Driven by passion to help in nation-building through education, Hudtohan, at an early age, held the candle for the young to facilitate them achieve enlightenment. This undertaking had contributed to her own development both as a person and as an educator.

“I started tutoring while I was still studying,” she said. “At the time, if you earned P20, you could buy a lot of things. You could buy a good pair of shoes.”

Hudtohan formally began teaching at age 19. She later obtained a Masters degree in Basic Management Program at the Asian Institute of Management in Makati in 1974, and a Master’s of Arts in Public Administration at University of the Philippines Iloilo in 1978.
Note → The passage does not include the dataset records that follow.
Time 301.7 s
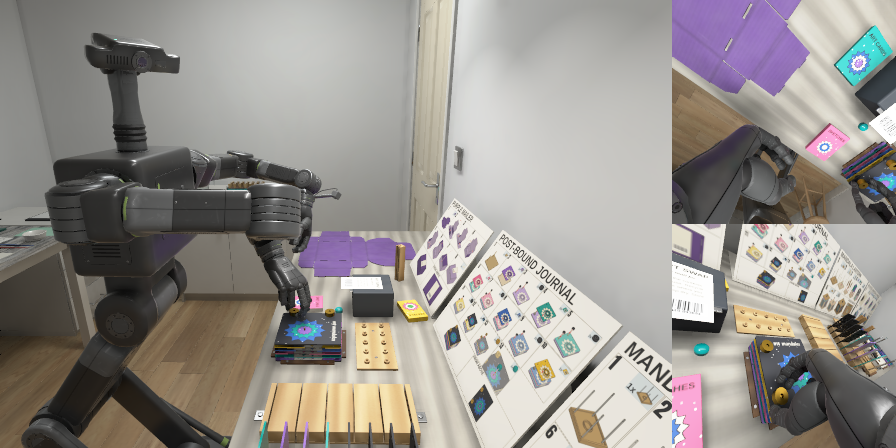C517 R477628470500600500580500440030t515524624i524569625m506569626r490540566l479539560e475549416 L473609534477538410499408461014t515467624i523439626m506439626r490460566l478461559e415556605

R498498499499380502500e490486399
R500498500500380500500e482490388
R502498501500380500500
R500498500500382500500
She took up her doctorate in Education, major in Educational Management at the Philippine Women’s University in Manila, and finished it in 1991.
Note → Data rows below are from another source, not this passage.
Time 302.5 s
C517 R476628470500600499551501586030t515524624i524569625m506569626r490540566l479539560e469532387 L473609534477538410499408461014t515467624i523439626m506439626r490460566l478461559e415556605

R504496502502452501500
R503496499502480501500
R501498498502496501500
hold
She complained, however, of the Philippine educational system favoring men to continue their mentoring passion up to the age of 70.

“It’s so unfair they allow men to teach until 70,” Hudtohan said. “But they want to retire women aged 60 to 65.”
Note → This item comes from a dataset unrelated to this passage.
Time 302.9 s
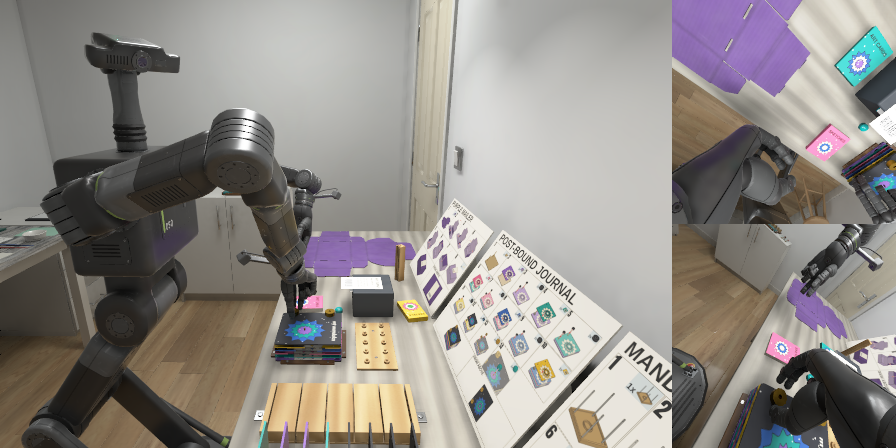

Used to teaching “a lot of students” in the past years she facilitated her husband, Dr. Emiliano Hudtohan, turning 70 this October, who teaches students of Business Ethics and Family Work-Life Harmony at De La Salle University in Manila, College of Business.

“I could handle more than 50 students,” she said. “Sometimes I had 64 students.”

Hudtohan taught grade- and high-school students at Assumption Convent, her alma mater, right after graduating from college in 1963. She became the high-school principal of that school from 1975 to 1977.

Her teaching took a breather for five years after marriage to take care of their only child, Julie Anne, who is now a director at Unilever in London.

She was already 36 when Julie Anne was born. She used to have awful migraines, which disappeared after giving birth.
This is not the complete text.